Trees started rustling, crashing against each other on the other side of the building, accompanied by an ear-splitting trumpeting. I saw Gombo come charging through on the back of a massive, red elephant. It reared up, and down it came, pulping one of the soldiers under the weight of its front feet.
Ah, I thought, element of surprise. I leaned against a tree, aimed the gun at nothing in particular. And watched the carnage.

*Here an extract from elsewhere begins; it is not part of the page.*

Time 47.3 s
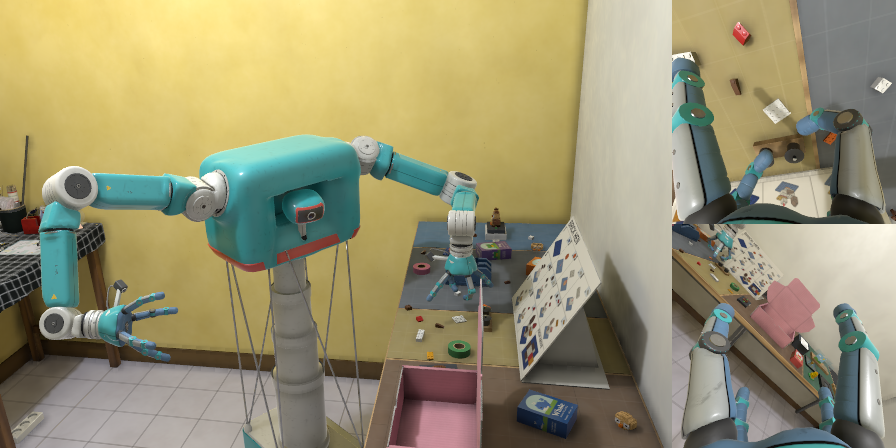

It was over in seconds. During the distraction, Nick, Ralph and the merry men had taken out the entire garrison, inside and out of the building—fifteen very scary individuals, half of them of the ugly green variety.
Except one.
I heard the whoosh of air before I saw anything; I whipped myself out of the way just in time to see the ax blade sink into the tree with a thunk. While the old boy was trying to get the blade out, cursing a blue streak, I fired the Magnum at him. I fell flat on my ass, knocked back by the recoil, and blood and organs sprayed all over me. I guess the gun was in super-enhanced working order, because the entire upper part of the guy's torso was missing.
I leaned sideways to heave, again, surprised there was anything left in my stomach from the last time. I guess it takes a while to get used to being surrounded by wholesale slaughter.
Most of the others were covered with varying degrees of gore, too, some of it from their own wounds, though it didn't appear that anyone was injured too badly. At the Tin Man's instructions, they had started to strip off the clothes of the dead soldiers, and replace their own clothes with the leather and chain-mail outfits.
I realized then that all the killing had been the result of my casual suggestion to Nick that he find some disguises. I remembered him saying that it hadn't actually happened the way it did in the movie. My mind ran through several gruesome variations based on what I had just seen.